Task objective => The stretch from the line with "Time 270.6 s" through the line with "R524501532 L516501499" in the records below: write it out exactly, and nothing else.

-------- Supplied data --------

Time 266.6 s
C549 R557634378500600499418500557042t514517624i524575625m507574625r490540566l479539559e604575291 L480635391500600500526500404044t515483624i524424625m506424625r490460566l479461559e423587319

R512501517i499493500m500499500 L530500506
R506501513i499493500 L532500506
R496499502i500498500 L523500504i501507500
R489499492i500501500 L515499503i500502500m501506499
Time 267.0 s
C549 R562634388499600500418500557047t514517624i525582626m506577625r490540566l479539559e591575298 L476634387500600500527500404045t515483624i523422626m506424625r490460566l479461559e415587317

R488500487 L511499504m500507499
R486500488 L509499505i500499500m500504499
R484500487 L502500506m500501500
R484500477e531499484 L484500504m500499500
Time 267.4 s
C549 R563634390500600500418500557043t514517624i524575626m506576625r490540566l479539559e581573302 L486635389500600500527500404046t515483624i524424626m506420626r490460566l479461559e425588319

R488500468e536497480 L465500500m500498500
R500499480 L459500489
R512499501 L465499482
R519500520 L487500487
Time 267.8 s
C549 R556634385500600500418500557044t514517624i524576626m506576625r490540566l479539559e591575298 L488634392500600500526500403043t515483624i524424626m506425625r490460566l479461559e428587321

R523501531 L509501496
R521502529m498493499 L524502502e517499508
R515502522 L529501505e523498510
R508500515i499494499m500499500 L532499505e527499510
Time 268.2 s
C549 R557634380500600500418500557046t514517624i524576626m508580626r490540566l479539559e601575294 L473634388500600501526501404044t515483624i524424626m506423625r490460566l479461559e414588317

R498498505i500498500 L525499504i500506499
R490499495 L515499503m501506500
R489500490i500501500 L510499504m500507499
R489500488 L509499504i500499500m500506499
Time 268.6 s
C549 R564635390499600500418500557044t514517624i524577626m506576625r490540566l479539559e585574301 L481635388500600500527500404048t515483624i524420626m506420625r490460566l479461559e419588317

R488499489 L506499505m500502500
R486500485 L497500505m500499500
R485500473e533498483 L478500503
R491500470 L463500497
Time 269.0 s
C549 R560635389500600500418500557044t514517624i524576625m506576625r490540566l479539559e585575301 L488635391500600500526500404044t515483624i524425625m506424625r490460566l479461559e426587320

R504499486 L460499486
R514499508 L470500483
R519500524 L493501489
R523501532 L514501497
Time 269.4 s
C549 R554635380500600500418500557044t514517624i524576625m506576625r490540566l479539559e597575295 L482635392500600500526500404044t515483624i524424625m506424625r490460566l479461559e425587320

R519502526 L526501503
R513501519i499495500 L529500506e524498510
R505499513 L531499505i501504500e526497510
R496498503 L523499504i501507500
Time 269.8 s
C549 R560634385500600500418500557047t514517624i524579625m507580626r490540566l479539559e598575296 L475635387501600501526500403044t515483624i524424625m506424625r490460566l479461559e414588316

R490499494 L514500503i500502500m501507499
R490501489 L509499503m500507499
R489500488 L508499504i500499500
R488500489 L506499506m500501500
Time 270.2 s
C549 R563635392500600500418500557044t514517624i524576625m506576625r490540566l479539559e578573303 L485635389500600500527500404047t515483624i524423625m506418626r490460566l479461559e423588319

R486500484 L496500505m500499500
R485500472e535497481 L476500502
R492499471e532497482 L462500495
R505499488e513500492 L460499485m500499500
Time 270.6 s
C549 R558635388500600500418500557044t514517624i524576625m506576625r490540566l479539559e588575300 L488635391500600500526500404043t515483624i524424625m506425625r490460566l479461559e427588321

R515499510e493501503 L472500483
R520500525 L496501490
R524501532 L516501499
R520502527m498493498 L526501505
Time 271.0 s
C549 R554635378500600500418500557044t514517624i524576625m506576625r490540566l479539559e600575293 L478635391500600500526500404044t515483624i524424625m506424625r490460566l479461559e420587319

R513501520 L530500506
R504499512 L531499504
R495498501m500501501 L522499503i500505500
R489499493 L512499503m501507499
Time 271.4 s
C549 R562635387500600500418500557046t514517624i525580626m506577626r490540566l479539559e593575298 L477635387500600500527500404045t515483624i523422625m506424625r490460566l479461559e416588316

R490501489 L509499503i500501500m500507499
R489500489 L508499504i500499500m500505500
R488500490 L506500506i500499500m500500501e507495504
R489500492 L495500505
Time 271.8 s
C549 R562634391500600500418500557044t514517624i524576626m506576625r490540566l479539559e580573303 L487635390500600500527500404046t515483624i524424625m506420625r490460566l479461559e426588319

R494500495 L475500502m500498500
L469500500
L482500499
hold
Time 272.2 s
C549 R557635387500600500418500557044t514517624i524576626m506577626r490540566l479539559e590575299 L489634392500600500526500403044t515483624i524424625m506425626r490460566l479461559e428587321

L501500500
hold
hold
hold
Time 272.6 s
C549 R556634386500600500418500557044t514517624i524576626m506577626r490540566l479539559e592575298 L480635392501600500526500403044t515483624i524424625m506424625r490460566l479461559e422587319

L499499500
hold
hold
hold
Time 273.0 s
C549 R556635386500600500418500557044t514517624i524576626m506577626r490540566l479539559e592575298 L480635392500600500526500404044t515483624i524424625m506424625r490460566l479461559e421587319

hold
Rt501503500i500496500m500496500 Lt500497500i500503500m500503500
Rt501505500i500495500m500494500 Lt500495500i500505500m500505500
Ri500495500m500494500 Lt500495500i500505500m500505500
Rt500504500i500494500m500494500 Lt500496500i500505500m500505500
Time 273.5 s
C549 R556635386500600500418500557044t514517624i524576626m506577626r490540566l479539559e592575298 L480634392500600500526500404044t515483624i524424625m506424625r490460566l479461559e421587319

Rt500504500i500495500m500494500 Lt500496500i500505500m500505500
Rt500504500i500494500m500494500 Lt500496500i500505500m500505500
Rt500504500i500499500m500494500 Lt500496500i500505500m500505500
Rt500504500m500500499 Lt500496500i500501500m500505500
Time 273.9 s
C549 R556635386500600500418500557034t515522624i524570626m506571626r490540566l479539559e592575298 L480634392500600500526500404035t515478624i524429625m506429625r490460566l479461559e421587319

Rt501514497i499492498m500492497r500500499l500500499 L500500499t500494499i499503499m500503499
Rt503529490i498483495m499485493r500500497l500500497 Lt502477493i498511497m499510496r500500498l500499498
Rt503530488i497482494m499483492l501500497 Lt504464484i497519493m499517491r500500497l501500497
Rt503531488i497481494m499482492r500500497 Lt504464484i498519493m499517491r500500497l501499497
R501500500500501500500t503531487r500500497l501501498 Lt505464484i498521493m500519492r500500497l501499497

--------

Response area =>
Time 270.6 s
C549 R558635388500600500418500557044t514517624i524576625m506576625r490540566l479539559e588575300 L488635391500600500526500404043t515483624i524424625m506425625r490460566l479461559e427588321

R515499510e493501503 L472500483
R520500525 L496501490
R524501532 L516501499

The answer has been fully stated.